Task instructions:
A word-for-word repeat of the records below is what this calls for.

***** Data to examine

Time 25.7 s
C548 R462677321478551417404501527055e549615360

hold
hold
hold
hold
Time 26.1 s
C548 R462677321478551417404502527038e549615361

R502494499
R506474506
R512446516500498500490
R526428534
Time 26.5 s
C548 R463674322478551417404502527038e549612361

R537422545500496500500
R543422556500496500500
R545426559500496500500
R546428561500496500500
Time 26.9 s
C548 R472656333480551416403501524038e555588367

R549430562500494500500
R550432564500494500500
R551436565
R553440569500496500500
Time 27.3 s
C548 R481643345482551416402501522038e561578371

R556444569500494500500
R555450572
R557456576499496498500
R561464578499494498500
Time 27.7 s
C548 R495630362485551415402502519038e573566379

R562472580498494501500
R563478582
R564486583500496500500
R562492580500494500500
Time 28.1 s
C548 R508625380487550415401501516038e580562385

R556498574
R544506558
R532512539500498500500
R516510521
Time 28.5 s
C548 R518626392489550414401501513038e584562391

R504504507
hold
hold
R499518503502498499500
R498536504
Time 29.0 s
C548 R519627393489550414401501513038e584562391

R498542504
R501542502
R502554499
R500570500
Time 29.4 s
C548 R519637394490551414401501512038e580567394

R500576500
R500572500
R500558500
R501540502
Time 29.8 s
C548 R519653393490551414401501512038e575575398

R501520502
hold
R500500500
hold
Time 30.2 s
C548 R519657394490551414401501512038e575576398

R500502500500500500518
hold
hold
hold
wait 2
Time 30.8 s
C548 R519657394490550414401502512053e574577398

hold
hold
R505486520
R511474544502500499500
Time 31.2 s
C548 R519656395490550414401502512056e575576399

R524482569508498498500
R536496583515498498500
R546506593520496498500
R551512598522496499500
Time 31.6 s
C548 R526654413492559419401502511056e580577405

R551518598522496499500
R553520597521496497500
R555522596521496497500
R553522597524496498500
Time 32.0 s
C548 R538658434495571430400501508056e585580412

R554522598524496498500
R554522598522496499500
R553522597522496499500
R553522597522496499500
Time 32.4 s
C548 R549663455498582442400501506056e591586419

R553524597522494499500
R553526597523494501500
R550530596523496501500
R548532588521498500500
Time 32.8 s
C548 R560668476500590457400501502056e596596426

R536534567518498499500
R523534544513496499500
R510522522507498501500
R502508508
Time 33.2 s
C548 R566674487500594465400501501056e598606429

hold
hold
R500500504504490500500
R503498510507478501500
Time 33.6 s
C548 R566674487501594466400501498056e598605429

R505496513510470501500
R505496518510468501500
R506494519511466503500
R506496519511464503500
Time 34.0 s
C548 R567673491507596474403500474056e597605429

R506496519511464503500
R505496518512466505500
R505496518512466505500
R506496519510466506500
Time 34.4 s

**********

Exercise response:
Time 25.7 s
C548 R462677321478551417404501527055e549615360

hold
hold
hold
hold
Time 26.1 s
C548 R462677321478551417404502527038e549615361

R502494499
R506474506
R512446516500498500490
R526428534
Time 26.5 s
C548 R463674322478551417404502527038e549612361

R537422545500496500500
R543422556500496500500
R545426559500496500500
R546428561500496500500
Time 26.9 s
C548 R472656333480551416403501524038e555588367

R549430562500494500500
R550432564500494500500
R551436565
R553440569500496500500
Time 27.3 s
C548 R481643345482551416402501522038e561578371

R556444569500494500500
R555450572
R557456576499496498500
R561464578499494498500
Time 27.7 s
C548 R495630362485551415402502519038e573566379

R562472580498494501500
R563478582
R564486583500496500500
R562492580500494500500
Time 28.1 s
C548 R508625380487550415401501516038e580562385

R556498574
R544506558
R532512539500498500500
R516510521
Time 28.5 s
C548 R518626392489550414401501513038e584562391

R504504507
hold
hold
R499518503502498499500
R498536504
Time 29.0 s
C548 R519627393489550414401501513038e584562391

R498542504
R501542502
R502554499
R500570500
Time 29.4 s
C548 R519637394490551414401501512038e580567394

R500576500
R500572500
R500558500
R501540502
Time 29.8 s
C548 R519653393490551414401501512038e575575398

R501520502
hold
R500500500
hold
Time 30.2 s
C548 R519657394490551414401501512038e575576398

R500502500500500500518
hold
hold
hold
wait 2
Time 30.8 s
C548 R519657394490550414401502512053e574577398

hold
hold
R505486520
R511474544502500499500
Time 31.2 s
C548 R519656395490550414401502512056e575576399

R524482569508498498500
R536496583515498498500
R546506593520496498500
R551512598522496499500
Time 31.6 s
C548 R526654413492559419401502511056e580577405

R551518598522496499500
R553520597521496497500
R555522596521496497500
R553522597524496498500
Time 32.0 s
C548 R538658434495571430400501508056e585580412

R554522598524496498500
R554522598522496499500
R553522597522496499500
R553522597522496499500
Time 32.4 s
C548 R549663455498582442400501506056e591586419

R553524597522494499500
R553526597523494501500
R550530596523496501500
R548532588521498500500
Time 32.8 s
C548 R560668476500590457400501502056e596596426

R536534567518498499500
R523534544513496499500
R510522522507498501500
R502508508
Time 33.2 s
C548 R566674487500594465400501501056e598606429

hold
hold
R500500504504490500500
R503498510507478501500
Time 33.6 s
C548 R566674487501594466400501498056e598605429

R505496513510470501500
R505496518510468501500
R506494519511466503500
R506496519511464503500
Time 34.0 s
C548 R567673491507596474403500474056e597605429

R506496519511464503500
R505496518512466505500
R505496518512466505500
R506496519510466506500
Time 34.4 s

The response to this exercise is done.